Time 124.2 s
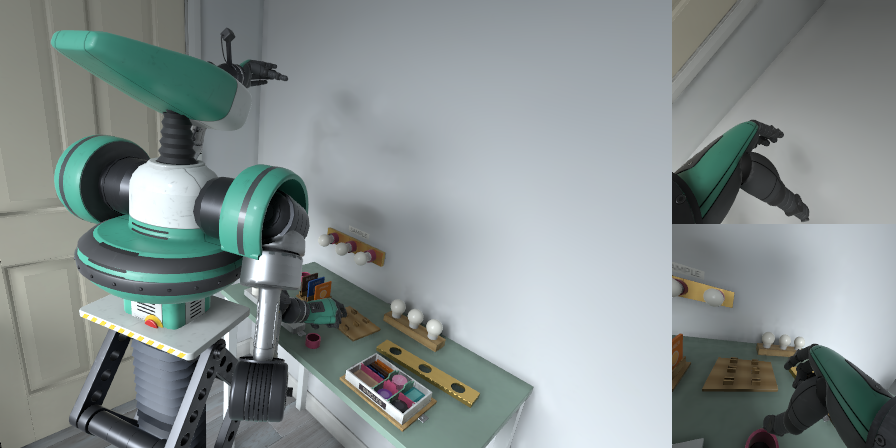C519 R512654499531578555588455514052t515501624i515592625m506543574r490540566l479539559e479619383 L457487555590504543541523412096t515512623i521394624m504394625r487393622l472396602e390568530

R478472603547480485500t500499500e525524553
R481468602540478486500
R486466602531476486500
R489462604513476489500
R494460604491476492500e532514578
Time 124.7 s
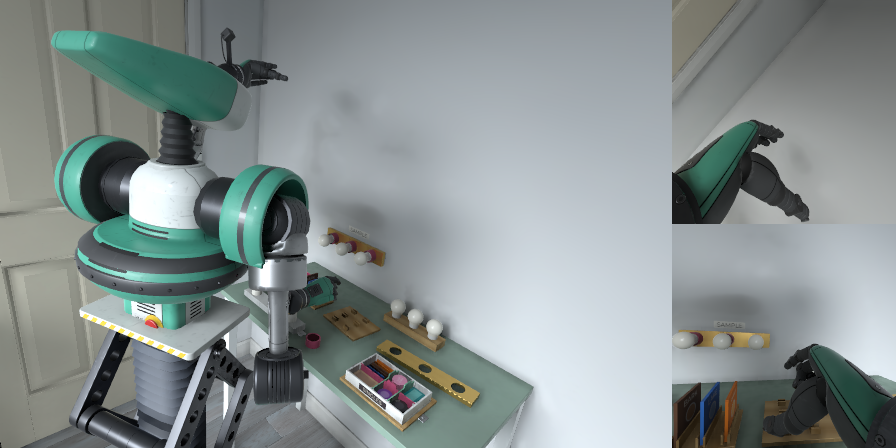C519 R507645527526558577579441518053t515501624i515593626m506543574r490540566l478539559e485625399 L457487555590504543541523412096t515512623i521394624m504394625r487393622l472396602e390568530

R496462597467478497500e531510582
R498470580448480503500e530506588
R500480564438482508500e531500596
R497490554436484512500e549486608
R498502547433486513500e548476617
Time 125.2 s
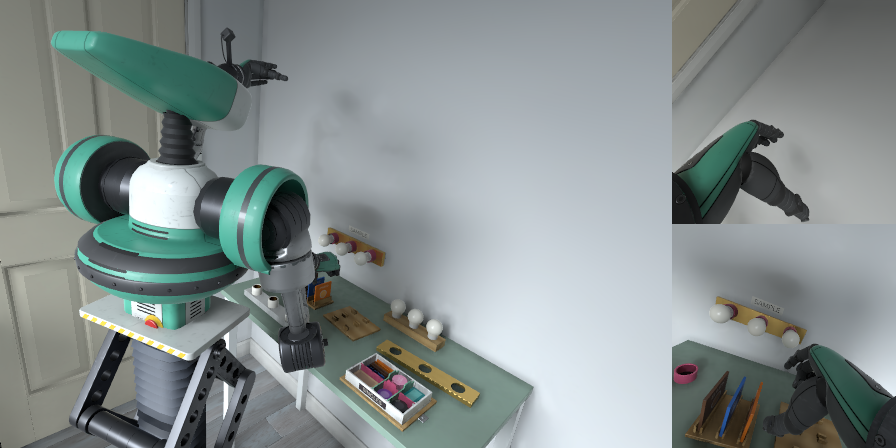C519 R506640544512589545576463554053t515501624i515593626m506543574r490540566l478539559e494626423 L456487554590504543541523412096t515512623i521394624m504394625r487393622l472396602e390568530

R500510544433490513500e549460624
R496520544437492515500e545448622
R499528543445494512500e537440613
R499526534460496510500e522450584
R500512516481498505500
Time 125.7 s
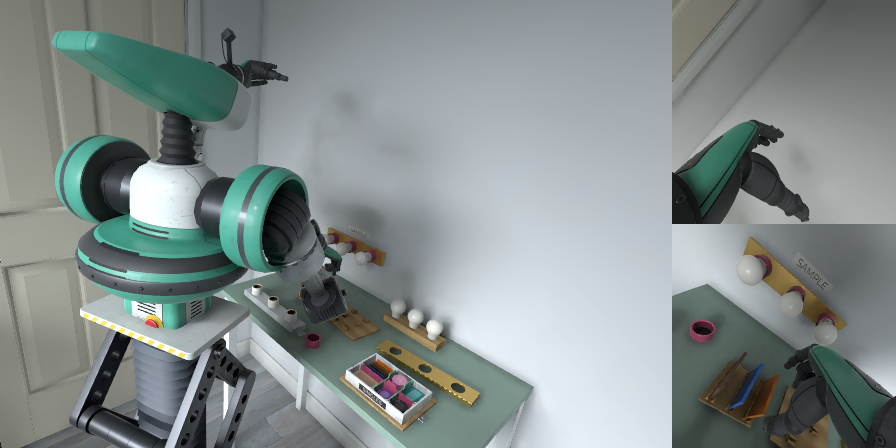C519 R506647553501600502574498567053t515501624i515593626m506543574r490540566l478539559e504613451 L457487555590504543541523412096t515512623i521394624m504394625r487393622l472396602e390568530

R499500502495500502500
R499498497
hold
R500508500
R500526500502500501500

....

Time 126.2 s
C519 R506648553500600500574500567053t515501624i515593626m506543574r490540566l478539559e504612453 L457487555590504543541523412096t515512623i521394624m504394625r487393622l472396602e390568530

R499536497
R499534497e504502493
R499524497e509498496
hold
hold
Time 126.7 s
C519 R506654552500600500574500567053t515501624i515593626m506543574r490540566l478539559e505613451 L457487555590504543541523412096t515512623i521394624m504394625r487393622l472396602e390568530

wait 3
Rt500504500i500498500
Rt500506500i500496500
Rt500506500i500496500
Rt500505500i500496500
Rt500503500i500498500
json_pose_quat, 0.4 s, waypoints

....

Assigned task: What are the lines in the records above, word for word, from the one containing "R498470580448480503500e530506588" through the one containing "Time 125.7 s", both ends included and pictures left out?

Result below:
R498470580448480503500e530506588
R500480564438482508500e531500596
R497490554436484512500e549486608
R498502547433486513500e548476617
Time 125.2 s
C519 R506640544512589545576463554053t515501624i515593626m506543574r490540566l478539559e494626423 L456487554590504543541523412096t515512623i521394624m504394625r487393622l472396602e390568530

R500510544433490513500e549460624
R496520544437492515500e545448622
R499528543445494512500e537440613
R499526534460496510500e522450584
R500512516481498505500
Time 125.7 s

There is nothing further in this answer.